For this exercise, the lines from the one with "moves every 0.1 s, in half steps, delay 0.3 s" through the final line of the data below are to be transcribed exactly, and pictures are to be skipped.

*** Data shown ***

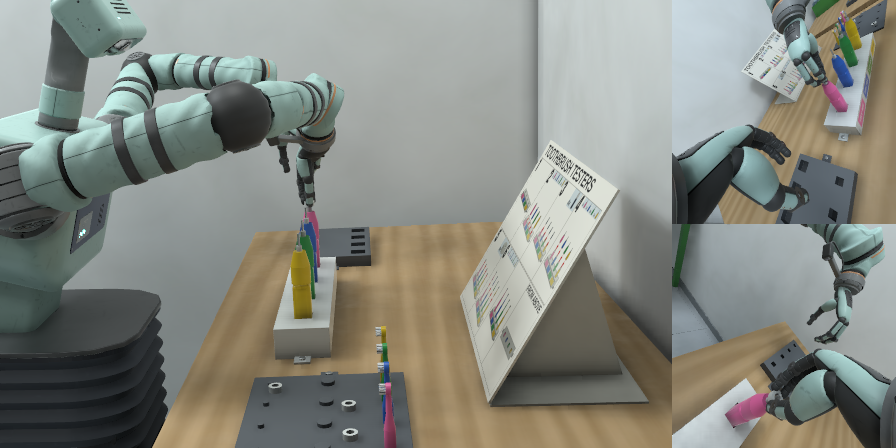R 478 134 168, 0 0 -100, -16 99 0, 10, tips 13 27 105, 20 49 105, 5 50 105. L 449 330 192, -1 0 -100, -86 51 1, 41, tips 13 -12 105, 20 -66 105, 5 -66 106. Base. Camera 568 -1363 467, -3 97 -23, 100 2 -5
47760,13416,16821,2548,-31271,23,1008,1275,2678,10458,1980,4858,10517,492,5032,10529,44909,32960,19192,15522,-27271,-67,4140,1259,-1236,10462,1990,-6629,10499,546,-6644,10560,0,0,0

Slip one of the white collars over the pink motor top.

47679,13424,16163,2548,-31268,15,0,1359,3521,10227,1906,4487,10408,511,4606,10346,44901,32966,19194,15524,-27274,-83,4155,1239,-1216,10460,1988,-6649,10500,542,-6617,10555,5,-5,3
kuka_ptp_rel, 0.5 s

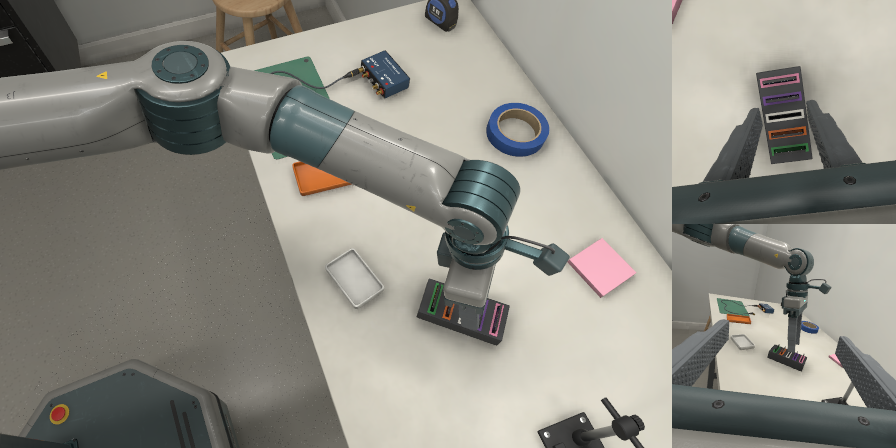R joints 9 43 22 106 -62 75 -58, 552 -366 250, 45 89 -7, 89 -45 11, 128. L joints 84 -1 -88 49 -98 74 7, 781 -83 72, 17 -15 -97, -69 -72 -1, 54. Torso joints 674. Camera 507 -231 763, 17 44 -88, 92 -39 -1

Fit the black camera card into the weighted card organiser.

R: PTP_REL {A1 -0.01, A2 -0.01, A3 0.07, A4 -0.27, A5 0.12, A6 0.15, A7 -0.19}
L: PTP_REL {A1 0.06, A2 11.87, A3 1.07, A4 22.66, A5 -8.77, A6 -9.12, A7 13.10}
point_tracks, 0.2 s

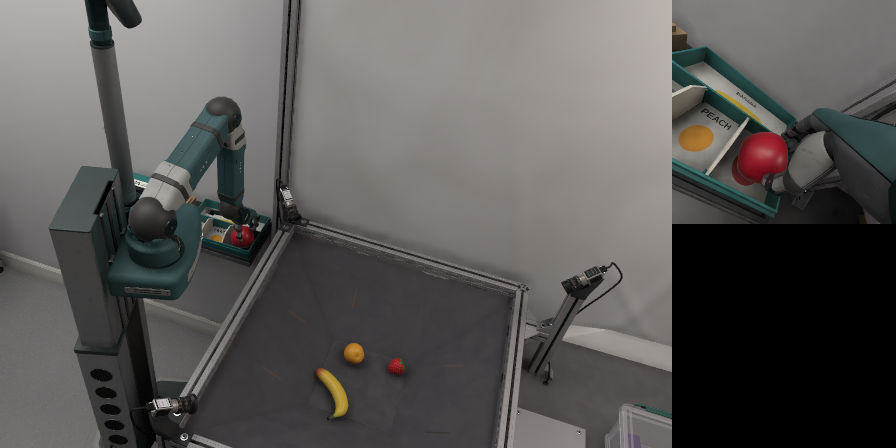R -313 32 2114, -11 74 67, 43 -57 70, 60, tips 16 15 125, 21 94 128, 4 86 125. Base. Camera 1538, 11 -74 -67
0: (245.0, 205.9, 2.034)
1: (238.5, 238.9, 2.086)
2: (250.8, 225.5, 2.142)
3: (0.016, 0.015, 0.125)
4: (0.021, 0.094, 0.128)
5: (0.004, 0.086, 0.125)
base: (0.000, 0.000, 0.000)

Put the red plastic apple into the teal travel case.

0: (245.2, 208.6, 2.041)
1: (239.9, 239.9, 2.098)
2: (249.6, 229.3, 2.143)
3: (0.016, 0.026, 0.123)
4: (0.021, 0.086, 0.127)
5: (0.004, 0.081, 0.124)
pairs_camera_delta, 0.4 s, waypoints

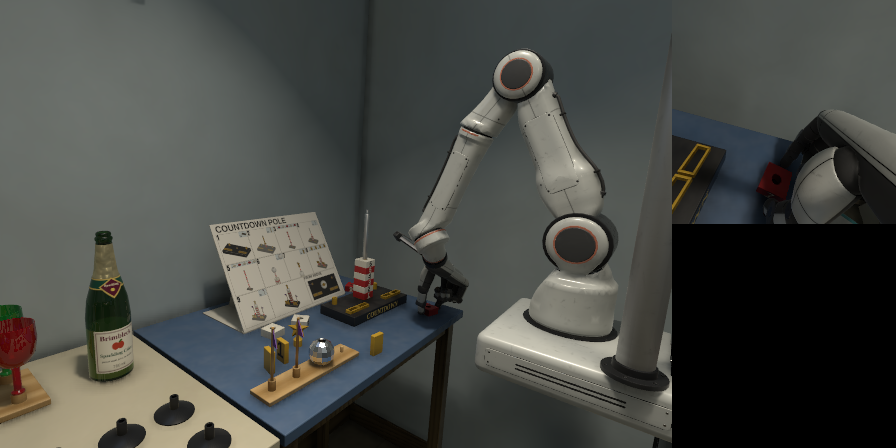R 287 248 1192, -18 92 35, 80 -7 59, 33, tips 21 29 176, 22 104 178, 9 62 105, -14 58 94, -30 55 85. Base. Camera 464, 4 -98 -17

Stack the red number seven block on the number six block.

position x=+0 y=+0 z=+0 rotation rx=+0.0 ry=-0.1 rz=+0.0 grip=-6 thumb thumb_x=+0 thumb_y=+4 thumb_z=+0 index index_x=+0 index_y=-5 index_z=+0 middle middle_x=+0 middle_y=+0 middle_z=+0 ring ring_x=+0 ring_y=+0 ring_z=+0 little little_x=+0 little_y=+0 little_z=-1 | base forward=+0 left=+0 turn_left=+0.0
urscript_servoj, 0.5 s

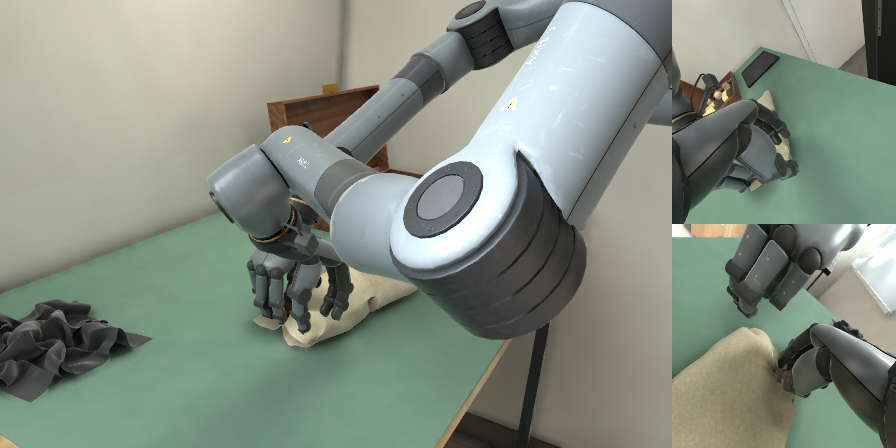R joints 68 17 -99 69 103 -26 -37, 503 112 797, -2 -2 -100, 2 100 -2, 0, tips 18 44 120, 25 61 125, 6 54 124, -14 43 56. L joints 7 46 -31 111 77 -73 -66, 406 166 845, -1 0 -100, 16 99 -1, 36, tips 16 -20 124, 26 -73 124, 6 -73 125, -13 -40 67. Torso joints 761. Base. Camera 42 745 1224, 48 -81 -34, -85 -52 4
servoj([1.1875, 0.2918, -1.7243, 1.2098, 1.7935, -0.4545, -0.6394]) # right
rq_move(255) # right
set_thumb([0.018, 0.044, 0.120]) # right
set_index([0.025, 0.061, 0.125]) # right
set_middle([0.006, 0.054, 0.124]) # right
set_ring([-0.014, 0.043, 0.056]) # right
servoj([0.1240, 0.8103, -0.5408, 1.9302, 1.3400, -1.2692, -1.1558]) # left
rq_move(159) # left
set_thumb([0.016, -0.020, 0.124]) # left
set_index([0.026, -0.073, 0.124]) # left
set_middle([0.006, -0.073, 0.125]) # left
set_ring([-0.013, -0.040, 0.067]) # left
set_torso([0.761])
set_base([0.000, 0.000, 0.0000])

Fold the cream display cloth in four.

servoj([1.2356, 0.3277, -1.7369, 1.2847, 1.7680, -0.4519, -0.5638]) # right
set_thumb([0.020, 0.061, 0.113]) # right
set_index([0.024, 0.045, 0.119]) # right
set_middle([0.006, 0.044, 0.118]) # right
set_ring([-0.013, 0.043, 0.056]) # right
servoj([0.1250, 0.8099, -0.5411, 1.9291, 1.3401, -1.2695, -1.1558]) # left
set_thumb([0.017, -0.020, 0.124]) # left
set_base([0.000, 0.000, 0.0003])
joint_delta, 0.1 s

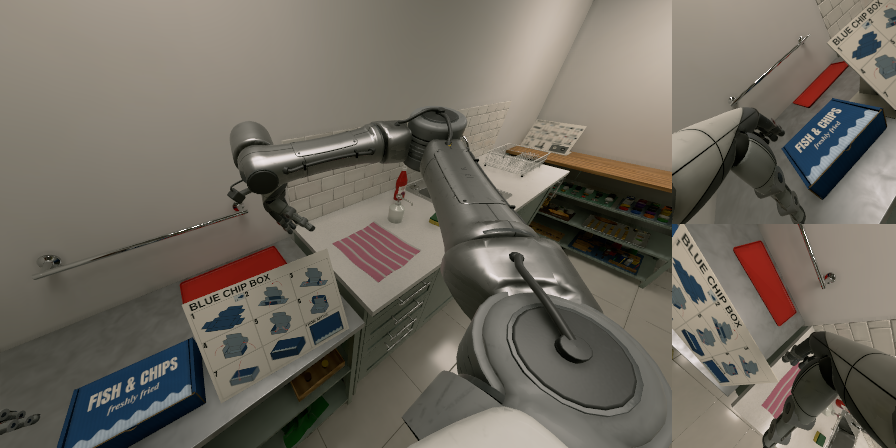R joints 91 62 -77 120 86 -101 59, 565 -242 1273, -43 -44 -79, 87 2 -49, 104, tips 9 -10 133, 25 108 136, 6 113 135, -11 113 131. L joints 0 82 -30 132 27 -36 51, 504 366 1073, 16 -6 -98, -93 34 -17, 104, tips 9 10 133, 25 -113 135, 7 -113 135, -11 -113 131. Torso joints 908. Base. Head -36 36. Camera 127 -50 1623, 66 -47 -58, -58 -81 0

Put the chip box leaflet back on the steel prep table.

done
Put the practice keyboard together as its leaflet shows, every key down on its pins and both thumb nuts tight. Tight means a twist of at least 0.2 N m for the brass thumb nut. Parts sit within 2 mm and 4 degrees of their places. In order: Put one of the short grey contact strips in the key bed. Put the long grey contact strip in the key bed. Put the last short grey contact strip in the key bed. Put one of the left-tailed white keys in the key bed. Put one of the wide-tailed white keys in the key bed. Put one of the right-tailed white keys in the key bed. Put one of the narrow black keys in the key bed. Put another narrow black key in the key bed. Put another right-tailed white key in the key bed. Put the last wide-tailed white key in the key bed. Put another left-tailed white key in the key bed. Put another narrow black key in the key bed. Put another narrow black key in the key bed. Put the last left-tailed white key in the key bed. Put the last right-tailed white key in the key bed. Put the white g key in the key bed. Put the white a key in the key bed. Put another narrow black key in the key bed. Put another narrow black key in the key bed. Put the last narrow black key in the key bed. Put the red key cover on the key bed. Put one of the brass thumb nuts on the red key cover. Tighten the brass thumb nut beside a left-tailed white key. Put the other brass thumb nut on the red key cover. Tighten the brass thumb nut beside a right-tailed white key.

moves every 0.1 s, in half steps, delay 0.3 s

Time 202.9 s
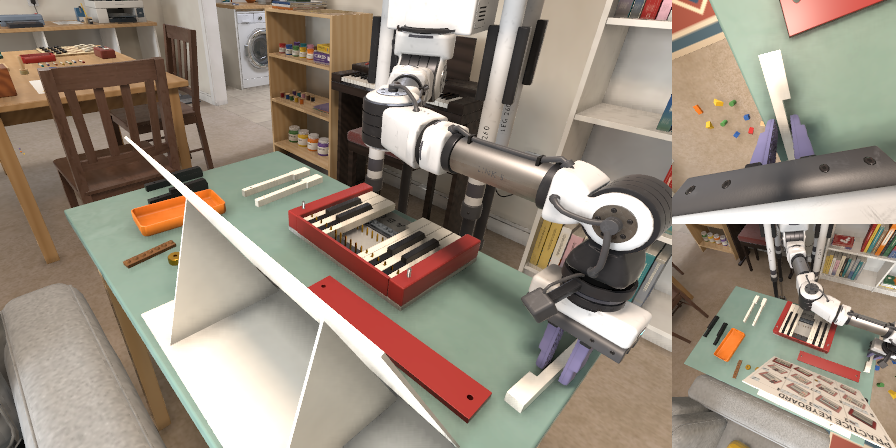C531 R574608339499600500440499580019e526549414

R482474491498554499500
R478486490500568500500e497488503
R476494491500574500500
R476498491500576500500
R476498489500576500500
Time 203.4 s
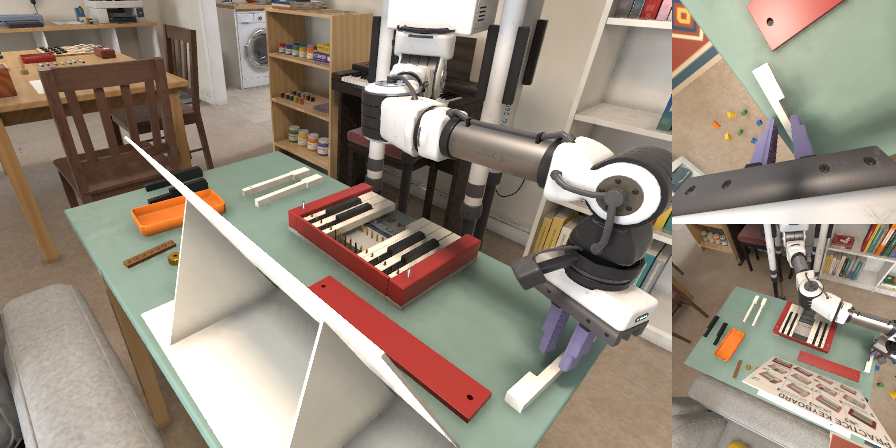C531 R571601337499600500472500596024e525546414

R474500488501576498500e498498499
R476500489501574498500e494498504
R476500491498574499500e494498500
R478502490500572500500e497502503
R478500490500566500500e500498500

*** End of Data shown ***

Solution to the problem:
moves every 0.1 s, in half steps, delay 0.3 s

Time 202.9 s
C531 R574608339499600500440499580019e526549414

R482474491498554499500
R478486490500568500500e497488503
R476494491500574500500
R476498491500576500500
R476498489500576500500
Time 203.4 s
C531 R571601337499600500472500596024e525546414

R474500488501576498500e498498499
R476500489501574498500e494498504
R476500491498574499500e494498500
R478502490500572500500e497502503
R478500490500566500500e500498500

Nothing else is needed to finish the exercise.